I was having a conversation the other day about a talk Alan Blackwell gave a couple of years back, about the history of the “Cambridge phenomenon”. This reminded me how, many moons ago, I attended a conference he organised entitled Collaboration and Ownership in the Digital Economy. It was about the possible wider cultural significance of challenges, in the software world, to entrenched ideas of intellectual property.
At the time I wrote a report on it, for my then employers. If only I’d had the foresight to keep a copy for myself…
I’ve forgotten much about it, but before I forget even more, here’s a brief review, a decade too late.
First day:
- One of Martha Woodmansee or Marilyn Strathern (I forget which) was very good on the writing of Wordsworth’s “Daffodils”, or rather on how the involvement of William Wordsworth’s sister, Dorothy, was marginalised due to the Romantic conception of poetic genius.
- Geert Lovink apparently wanted to question the notion of freedom. He showed a noisy Flash video to explain his thinking. However, he hadn’t really done his homework. Someone pointed out that he failed to distinguish “free as in speech” and “free as in beer” just as Richard Stallman walked in. Good timing.
- Christopher Kelty made some gentle digs at Eric Raymond’s more famous essays, regarding his “participant-observer” studies of free software development and the conclusions about reputation that he drew from them. (Personally, I’d have picked up on Raymond’s misconception of how cathedrals were built, but that’s by the by.)
- Michael Century discussed the philosophical subtleties involve in 2 Live Crew’s use of Roy Orbison samples. His interest was on the aesthetic impact of copyright enforcement. He seemed like a nice bloke. (He later asked me directions to The Eagle. All of a sudden I had no idea how to get there. Oops.)
- Richard Stallman discussed copyright in terms of the philosophy of “natural rights”, which confused some people. I don’t know if he genuinely believed in natural rights, or if he just expressed things like that because that’s how the American constitution was framed.
- James Boyle was funny and erudite, and rather Niles Crane-like. His talk was based around the tensions between economic rationality, the legal system, and popular conceptions of fairness. (Examples: people are generally more sympathetic to novelists wanting to earn royalties than big pharmaceutical companies wanting to restrict the countries where their products are sold.)
- I’ve largely forgotten Bruce Perens’ talk.

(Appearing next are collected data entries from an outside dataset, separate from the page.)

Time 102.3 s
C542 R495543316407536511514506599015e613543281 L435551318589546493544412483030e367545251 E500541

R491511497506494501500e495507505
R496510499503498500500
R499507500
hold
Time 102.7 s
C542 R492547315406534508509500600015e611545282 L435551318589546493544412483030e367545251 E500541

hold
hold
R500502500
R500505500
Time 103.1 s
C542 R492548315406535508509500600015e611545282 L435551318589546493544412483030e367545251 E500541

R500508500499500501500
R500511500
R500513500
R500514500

Possibly he was there as Richard Stallman’s minder.
- On the subject of which, at some point there was a talk by a lawyer specialising in intellectual property. He managed to upset Richard Stallman a great deal. (The situation wasn’t helped by many people not knowing who Stallman was. They treated his attempt to shout the speaker down as straightforward rudeness. Which it was, sort of.)

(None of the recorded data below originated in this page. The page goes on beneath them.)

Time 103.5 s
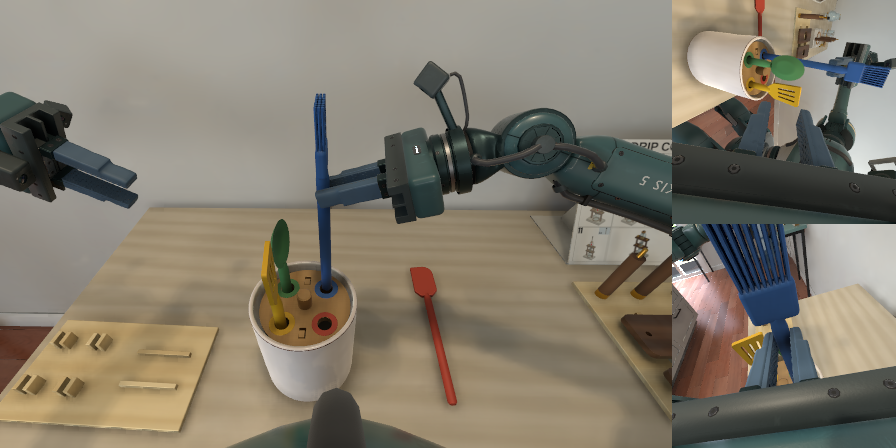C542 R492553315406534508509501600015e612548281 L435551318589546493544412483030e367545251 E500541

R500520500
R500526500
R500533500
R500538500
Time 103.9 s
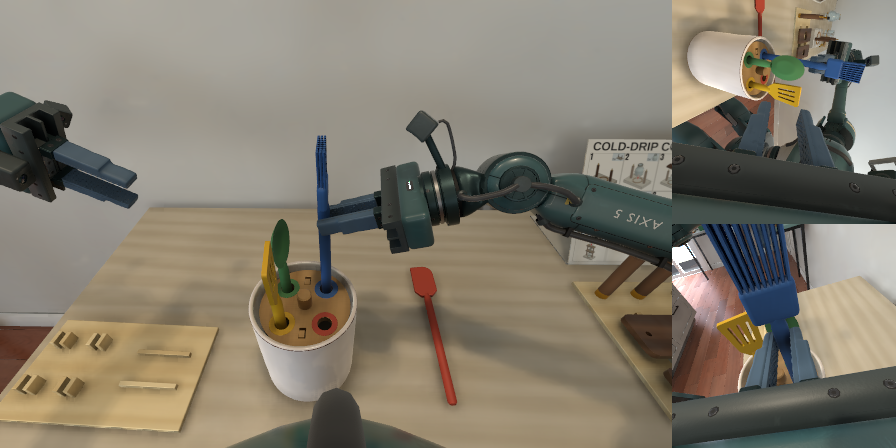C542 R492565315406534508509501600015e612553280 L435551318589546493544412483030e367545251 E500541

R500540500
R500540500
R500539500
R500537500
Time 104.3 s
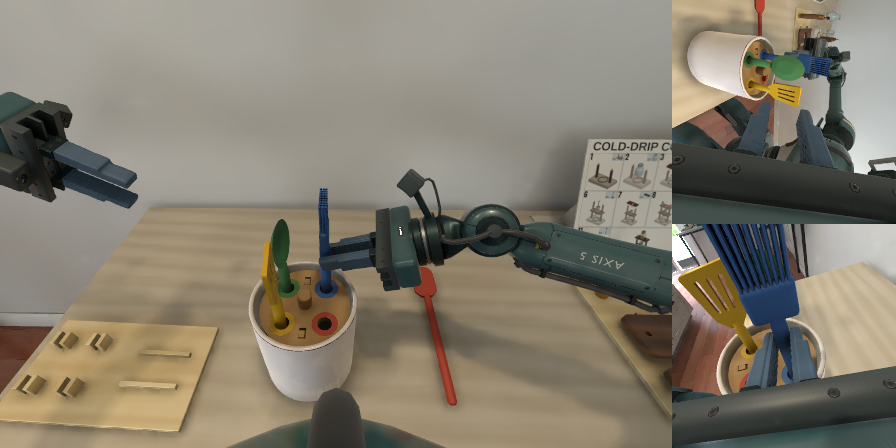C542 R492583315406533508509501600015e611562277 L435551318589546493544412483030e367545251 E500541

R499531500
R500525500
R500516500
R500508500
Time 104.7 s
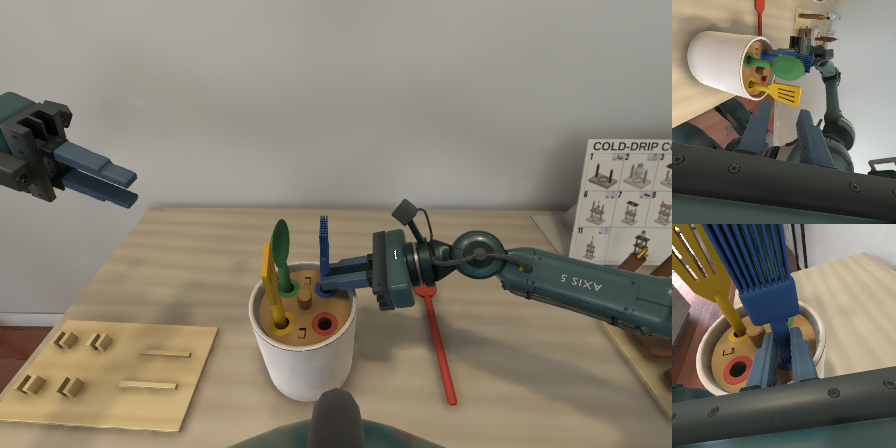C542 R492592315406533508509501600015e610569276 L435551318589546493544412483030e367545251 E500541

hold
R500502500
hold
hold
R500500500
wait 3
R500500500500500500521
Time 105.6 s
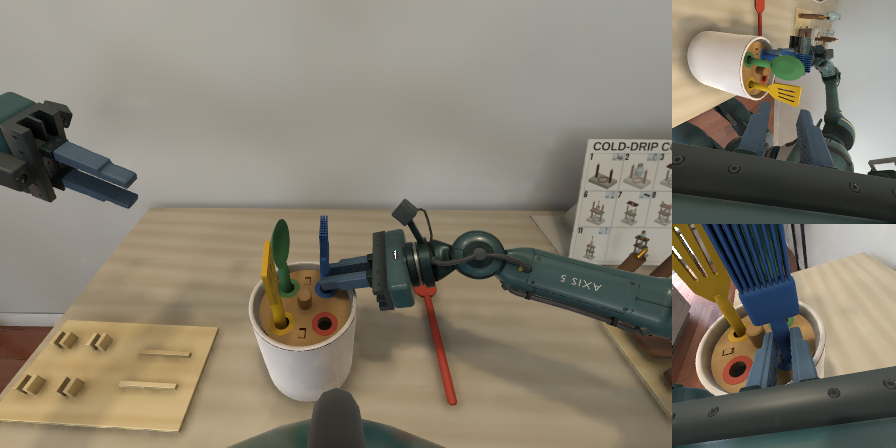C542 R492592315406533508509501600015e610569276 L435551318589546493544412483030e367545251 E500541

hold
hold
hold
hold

- In the evening, Glynn Moody (who had just published his book) did an after-dinner speech dominated by microphone woes. I remember that he compared Don Knuth to J. S. Bach, but not much else.
- After dinner a documentary about Open Source was shown. The bit I remember was sweet: Alan Cox and his wife looking out over Swansea bay while reading entries from their respective blogs. (This was before he switched to Welsh.)

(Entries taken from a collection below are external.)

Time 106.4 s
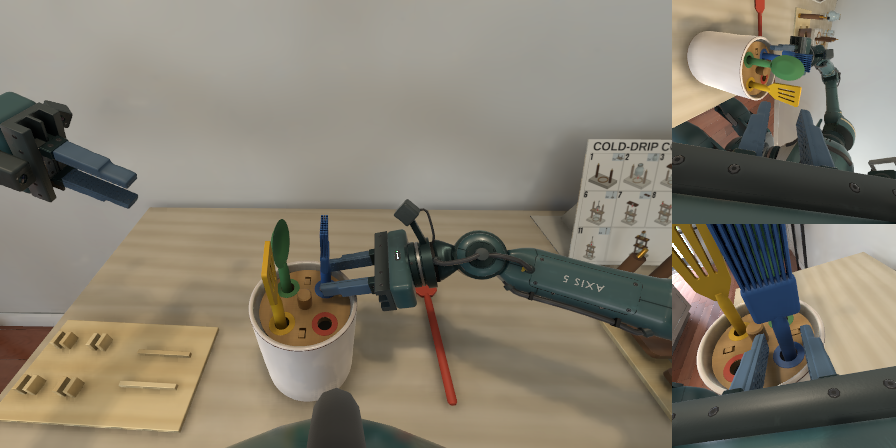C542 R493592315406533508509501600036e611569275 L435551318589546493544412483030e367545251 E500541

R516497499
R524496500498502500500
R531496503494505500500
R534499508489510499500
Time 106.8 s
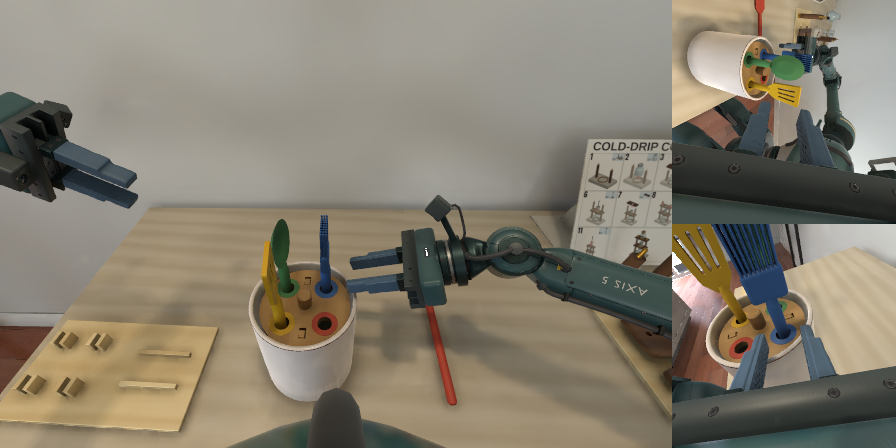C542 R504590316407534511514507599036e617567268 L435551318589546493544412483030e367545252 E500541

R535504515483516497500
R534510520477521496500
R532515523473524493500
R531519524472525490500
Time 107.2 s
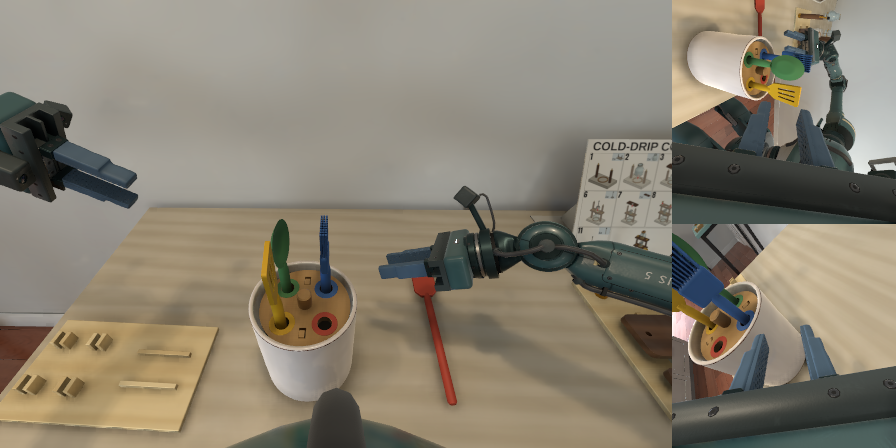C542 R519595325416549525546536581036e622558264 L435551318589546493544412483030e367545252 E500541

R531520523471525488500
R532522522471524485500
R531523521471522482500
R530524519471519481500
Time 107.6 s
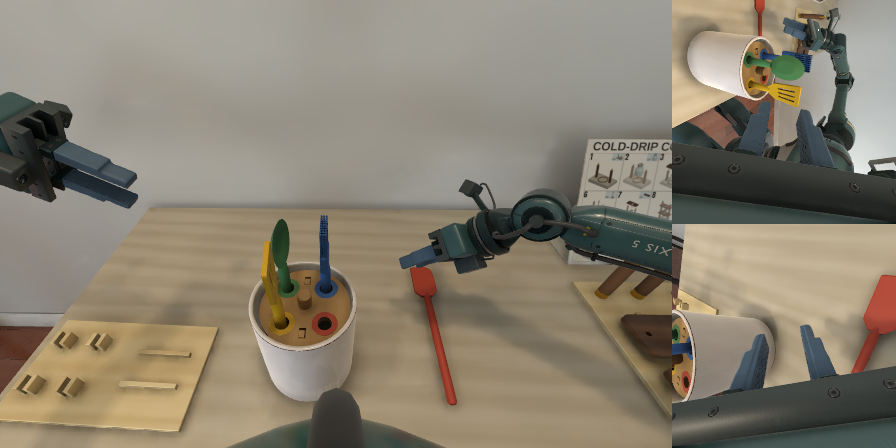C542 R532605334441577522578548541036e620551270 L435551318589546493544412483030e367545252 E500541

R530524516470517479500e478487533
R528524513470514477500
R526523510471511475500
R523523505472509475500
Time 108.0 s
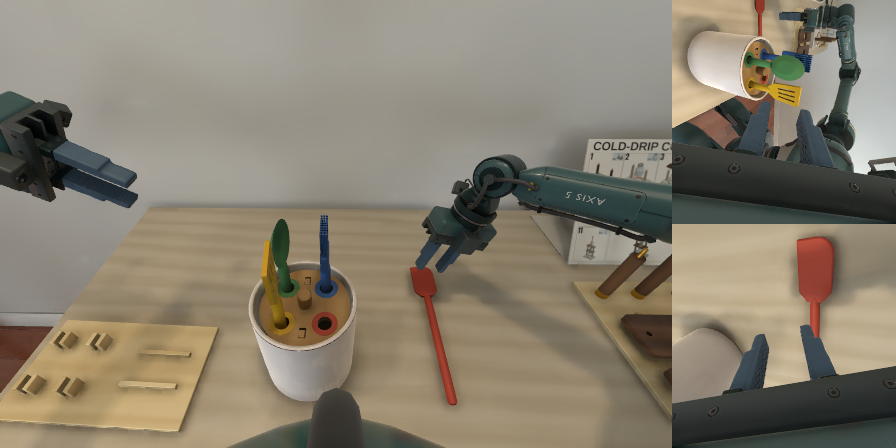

The second day there was sort of interesting stuff about access to raw data in astronomy and genomics, and a slightly cringe-inducing moment when a couple of guys were trying to give the head bloke from Red Hat a hard time for sometimes selling proprietary software.
However, I was flagging by this point. In the middle of the day I snuck off to buy a present for the wife. At the same time, the Open Source hardliners I just mentioned snuck off to buy a new video game (Black and White?). They didn’t see the irony of this. Apparently the game was really good because you could pretend to be God.
There was an on-going performance art piece called “Ice Cream for Everyone”. The artists had found some old, secret ice-cream recipe. They made load of ice-cream, gave it to people, and told them where to download the recipe. Someone said “I don’t know much about art, but I know what I like, and I like ice-cream.”
Later in the day a woman (from Cambridgeshire Library Service?) suggested that people who felt strongly about open source software should do more to help teach others. A valid point, although sometimes strong feelings about a subject and the ability to teach it well can be at slight odds.
Overall conclusion? Well, I didn’t have to pay for it, it got me off work for two days, and I don’t recall there being a single boring moment. As for there being a wider cultural significance to open source software? Well, I suppose it sounds plausible…
By coincidence I also attended! My lasting memory is of Richard Stallman being very rude to the poor lawyer who was only there to give his legal opinion, not on behalf of the entire legal system that Stallman obviously disapproved of. Apart from that it was a great event.